Gegen 14.20 Uhr setzte sich der Demonstrationszug in Bewegung. Die Route führte über die Mariahilfer Straße, Babenbergerstraße und Ring bis zum Parlament, wo kurz vor 16.00 Uhr die Abschlusskundgebung startete. Unter den Teilnehmern der Demonstration waren neben zahlreichen Familien auch eine Blasmusikkapelle; Transparente mit Aufschriften wie "Flüchtlinge rein! FPÖ raus", "Menschenrechte für alle" oder auch "Solidarität" wurden hochgehalten. Auf der Mariahilfer Straße überschritten sie 2.000 Porträts von Flüchtlingen und Helfern, die bereits in der Nacht auf Samstag von der Initiative "Inside Out Austria" auf den Straßenboden geklebt worden waren. Die Fotos - als "Walk of Fame der Menschlichkeit" bezeichnet - zogen sich über eine Länge von rund 300 Metern.

Veranstaltung verläuft ohne Zwischenfälle

Die hohe Zahl der Teilnehmer zeigte sich auch daran, dass das Ende des Demonstrationszuges noch am Ausgangspunkt am oberen Ende der Mariahilfer Straße stand, als die Spitze bereits beim Parlament angelangt war. Insgesamt nahmen laut Polizei mehr als 20.000 Personen an der Veranstaltung teil. Die Organisatoren selbst sprachen von rund 60.000 Teilnehmern. Die Polizei war mit 400 Beamten im Einsatz, die gesamte Kundgebung verlief ohne Zwischenfälle. Im Anschluss an die Schlusskundgebung fand auf dem Heldenplatz ein Solidaritätskonzert unter dem Titel "Voices for Refugees" statt, das bis zum späten Abend dauern sollte. Die u.a. von der Volkshilfe initiierte Veranstaltung machte Stimmung für "ein menschliches Europa". Der Eintritt zum Open Air war frei, es wurden Spenden gesammelt.

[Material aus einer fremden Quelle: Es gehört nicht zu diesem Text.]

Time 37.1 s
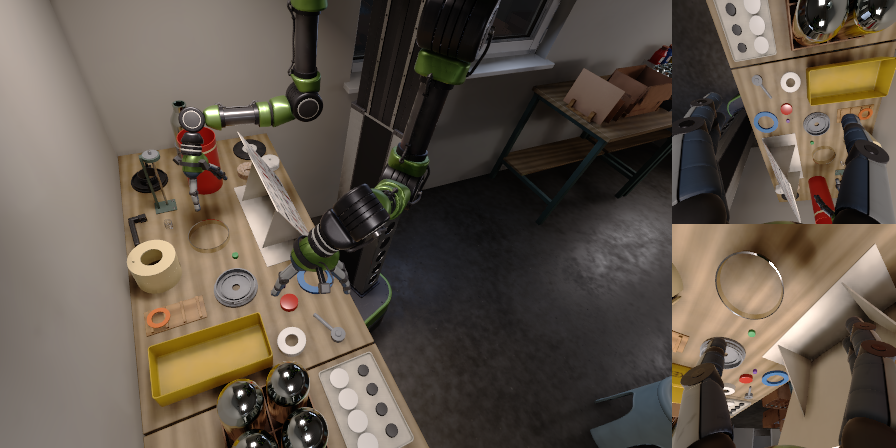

Mega-Konzert für Solidarität

Das Konzert versammelt rund 15 heimische und internationale Künstler, neben den Toten Hosen etwa Conchita Wurst, Bilderbuch, Zucchero, Konstantin Wecker und Kreisky. Diverse Sportler - von David Alaba bis Marcel Hirscher - und Prominente sowie Künstler schickten Videobotschaften. Zudem hielt Bundespräsident Heinz Fischer hielt eine eindringliche Ansprache. "Menschen in Not brauchen Zuwendung, wir dürfen uns nicht abwenden", sagte das Staatsoberhaupt. "Ich sage es mit aller Deutlichkeit: Ich wende mich nicht von denen ab, die Sorgen und Ängste haben", betonte Fischer. "Aber ich wende mich von denen ab, die aus der Not der Flüchtlinge ein Geschäft machen, sei es ein wirtschaftliches oder politisches." Der Bundespräsident forderte, dass "alle Staaten der europäischen Gemeinschaft etwas beitragen" müssten.

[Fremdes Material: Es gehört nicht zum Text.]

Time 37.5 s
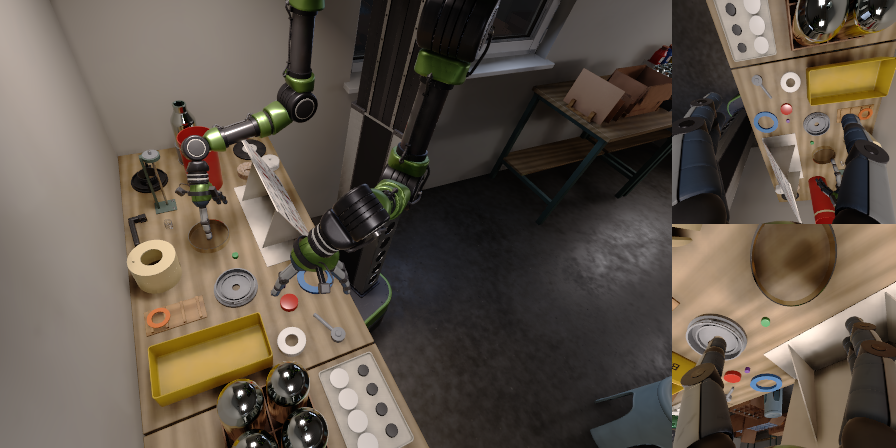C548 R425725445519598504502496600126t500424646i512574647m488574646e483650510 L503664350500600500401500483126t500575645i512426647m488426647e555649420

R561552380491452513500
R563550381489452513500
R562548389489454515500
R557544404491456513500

Campino appelliert an Menschlichkeit

"Ihr habt als erste so etwas in dieser Dimension auf die Beine gestellt", sagte Hosen-Sänger Campino. Und fügte hinzu: "Lasst euch diese bunte Stadt von diesem Karl Heinz Christian nicht wegnehmen." Die Band aus Düsseldorf bracht zum Abschluss des Konzerts, dynamisch wie immer, ein hauptsächlich politisches ausgerichtetes Programm mit Liedern wie "Willkommen in Deutschland", "Europa" und "Schrei nach Liebe". Tausende von in die Höhe gehaltenen leuchtenden Handys gaben eine stimmungsvolle Kulisse ab. "Dieses Bild soll um die Welt gehen", meinte Campino. Volkshilfe-Direktor Fenninger warnte: "Wenn das Asylrecht fällt, fällt das Menschenrecht." Den Veranstaltungsort habe man nicht zufällig gewählt. Man werden es nicht zulassen", dass sich die Fehler der Vergangenheit wiederholen. Ergreifendste Wortspenden kamen von Flüchtlingen. Ein Mädchen auf der Bühne berichtete etwa mit Tränen in den Augen: "Wir haben in Syrien kein Wasser und keinen Strom. Aber das ist nicht das Problem. Sondern viele Menschen sind tot."